[edit]
Multimodal Classification of Alzheimer’s Disease by Combining Facial and Eye-Tracking Data
Proceedings of the 4th Machine Learning for Health Symposium, PMLR 259:219-232, 2025.
Abstract
In recent years, there has been growing interest in developing a non-invasive tool for detecting Alzheimer’s Disease (AD). Previous studies have shown that a single modality such as speech or eye-tracking (ET) data can be effective for classifying AD patients from healthy individuals. However, understanding the role of other modalities, and especially the integration of facial analysis with ET for enhancing dementia classification, remains under-explored. In this paper, we investigate whether we can leverage facial patterns in AD patients by building on EMOTION-FAN—a deep learning model initially developed for recognizing seven distinct human emotions, now fine-tuned for our facial analysis tasks. We also explore the efficacy of leveraging multimodal information by combining the results from the facial and ET data through a late fusion technique.

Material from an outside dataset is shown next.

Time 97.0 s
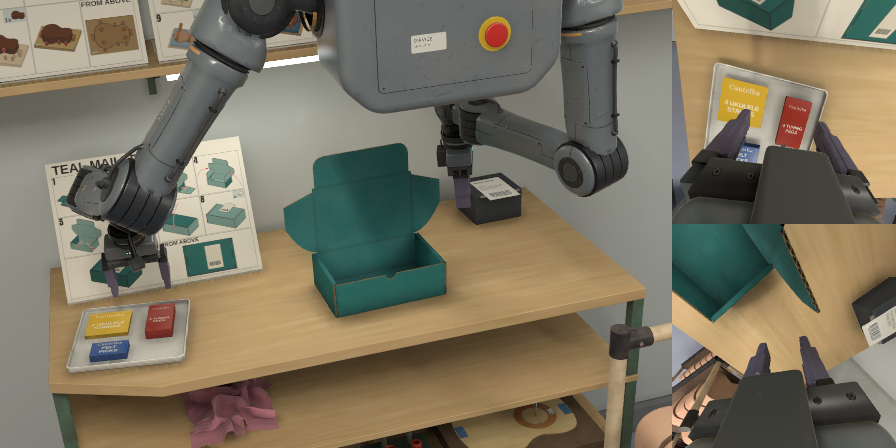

Specifically, our approach uses a neural classifier to learn from raw ET data (VTNet) alongside the fine-tuned EMOTION-FAN model that learns from the facial data. Experimental results show that facial data gives superior results than ET data. Notably, we obtain higher scores when both modalities are combined, providing strong evidence that integrating multimodal data benefits performance on this task.